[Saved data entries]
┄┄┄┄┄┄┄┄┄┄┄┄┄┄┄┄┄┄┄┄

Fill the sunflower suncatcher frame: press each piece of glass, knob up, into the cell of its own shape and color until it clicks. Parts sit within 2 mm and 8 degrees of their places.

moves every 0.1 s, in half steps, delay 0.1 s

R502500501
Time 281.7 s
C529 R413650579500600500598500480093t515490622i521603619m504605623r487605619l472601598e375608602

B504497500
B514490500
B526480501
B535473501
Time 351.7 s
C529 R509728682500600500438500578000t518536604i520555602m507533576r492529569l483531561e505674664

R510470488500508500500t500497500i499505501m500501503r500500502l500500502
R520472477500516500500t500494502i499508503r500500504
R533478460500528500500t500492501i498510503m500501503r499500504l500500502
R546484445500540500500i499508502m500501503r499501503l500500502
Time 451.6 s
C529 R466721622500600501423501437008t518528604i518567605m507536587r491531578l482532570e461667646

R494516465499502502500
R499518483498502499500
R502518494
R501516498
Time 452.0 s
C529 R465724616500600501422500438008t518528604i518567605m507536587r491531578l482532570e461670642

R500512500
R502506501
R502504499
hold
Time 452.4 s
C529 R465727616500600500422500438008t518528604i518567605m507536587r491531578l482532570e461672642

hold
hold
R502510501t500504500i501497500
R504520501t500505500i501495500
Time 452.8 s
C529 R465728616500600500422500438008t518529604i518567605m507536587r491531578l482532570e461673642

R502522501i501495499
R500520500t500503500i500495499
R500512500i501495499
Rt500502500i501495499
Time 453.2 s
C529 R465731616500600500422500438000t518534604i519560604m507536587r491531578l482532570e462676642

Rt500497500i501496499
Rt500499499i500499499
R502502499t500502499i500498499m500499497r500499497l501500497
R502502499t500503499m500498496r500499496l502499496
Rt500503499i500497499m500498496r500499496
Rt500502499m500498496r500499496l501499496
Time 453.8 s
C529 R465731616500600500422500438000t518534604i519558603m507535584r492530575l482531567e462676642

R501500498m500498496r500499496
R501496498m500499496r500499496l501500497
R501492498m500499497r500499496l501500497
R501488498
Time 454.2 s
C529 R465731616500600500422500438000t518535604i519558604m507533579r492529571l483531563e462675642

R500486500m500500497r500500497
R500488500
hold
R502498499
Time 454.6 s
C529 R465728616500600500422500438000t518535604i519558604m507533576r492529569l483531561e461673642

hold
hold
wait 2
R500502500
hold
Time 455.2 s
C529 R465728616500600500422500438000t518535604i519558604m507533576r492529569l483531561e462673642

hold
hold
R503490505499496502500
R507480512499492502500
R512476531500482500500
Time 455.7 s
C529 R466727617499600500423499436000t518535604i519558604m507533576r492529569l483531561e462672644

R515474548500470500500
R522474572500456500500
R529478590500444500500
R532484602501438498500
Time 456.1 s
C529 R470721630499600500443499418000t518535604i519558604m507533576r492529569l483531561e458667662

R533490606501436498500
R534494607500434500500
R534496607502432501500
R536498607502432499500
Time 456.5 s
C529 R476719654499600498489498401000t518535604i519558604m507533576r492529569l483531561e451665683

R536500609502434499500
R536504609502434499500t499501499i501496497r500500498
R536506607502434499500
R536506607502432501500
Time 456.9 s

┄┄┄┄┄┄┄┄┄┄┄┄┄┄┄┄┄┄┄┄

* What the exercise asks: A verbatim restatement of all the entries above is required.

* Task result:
Fill the sunflower suncatcher frame: press each piece of glass, knob up, into the cell of its own shape and color until it clicks. Parts sit within 2 mm and 8 degrees of their places.

moves every 0.1 s, in half steps, delay 0.1 s

R502500501
Time 281.7 s
C529 R413650579500600500598500480093t515490622i521603619m504605623r487605619l472601598e375608602

B504497500
B514490500
B526480501
B535473501
Time 351.7 s
C529 R509728682500600500438500578000t518536604i520555602m507533576r492529569l483531561e505674664

R510470488500508500500t500497500i499505501m500501503r500500502l500500502
R520472477500516500500t500494502i499508503r500500504
R533478460500528500500t500492501i498510503m500501503r499500504l500500502
R546484445500540500500i499508502m500501503r499501503l500500502
Time 451.6 s
C529 R466721622500600501423501437008t518528604i518567605m507536587r491531578l482532570e461667646

R494516465499502502500
R499518483498502499500
R502518494
R501516498
Time 452.0 s
C529 R465724616500600501422500438008t518528604i518567605m507536587r491531578l482532570e461670642

R500512500
R502506501
R502504499
hold
Time 452.4 s
C529 R465727616500600500422500438008t518528604i518567605m507536587r491531578l482532570e461672642

hold
hold
R502510501t500504500i501497500
R504520501t500505500i501495500
Time 452.8 s
C529 R465728616500600500422500438008t518529604i518567605m507536587r491531578l482532570e461673642

R502522501i501495499
R500520500t500503500i500495499
R500512500i501495499
Rt500502500i501495499
Time 453.2 s
C529 R465731616500600500422500438000t518534604i519560604m507536587r491531578l482532570e462676642

Rt500497500i501496499
Rt500499499i500499499
R502502499t500502499i500498499m500499497r500499497l501500497
R502502499t500503499m500498496r500499496l502499496
Rt500503499i500497499m500498496r500499496
Rt500502499m500498496r500499496l501499496
Time 453.8 s
C529 R465731616500600500422500438000t518534604i519558603m507535584r492530575l482531567e462676642

R501500498m500498496r500499496
R501496498m500499496r500499496l501500497
R501492498m500499497r500499496l501500497
R501488498
Time 454.2 s
C529 R465731616500600500422500438000t518535604i519558604m507533579r492529571l483531563e462675642

R500486500m500500497r500500497
R500488500
hold
R502498499
Time 454.6 s
C529 R465728616500600500422500438000t518535604i519558604m507533576r492529569l483531561e461673642

hold
hold
wait 2
R500502500
hold
Time 455.2 s
C529 R465728616500600500422500438000t518535604i519558604m507533576r492529569l483531561e462673642

hold
hold
R503490505499496502500
R507480512499492502500
R512476531500482500500
Time 455.7 s
C529 R466727617499600500423499436000t518535604i519558604m507533576r492529569l483531561e462672644

R515474548500470500500
R522474572500456500500
R529478590500444500500
R532484602501438498500
Time 456.1 s
C529 R470721630499600500443499418000t518535604i519558604m507533576r492529569l483531561e458667662

R533490606501436498500
R534494607500434500500
R534496607502432501500
R536498607502432499500
Time 456.5 s
C529 R476719654499600498489498401000t518535604i519558604m507533576r492529569l483531561e451665683

R536500609502434499500
R536504609502434499500t499501499i501496497r500500498
R536506607502434499500
R536506607502432501500
Time 456.9 s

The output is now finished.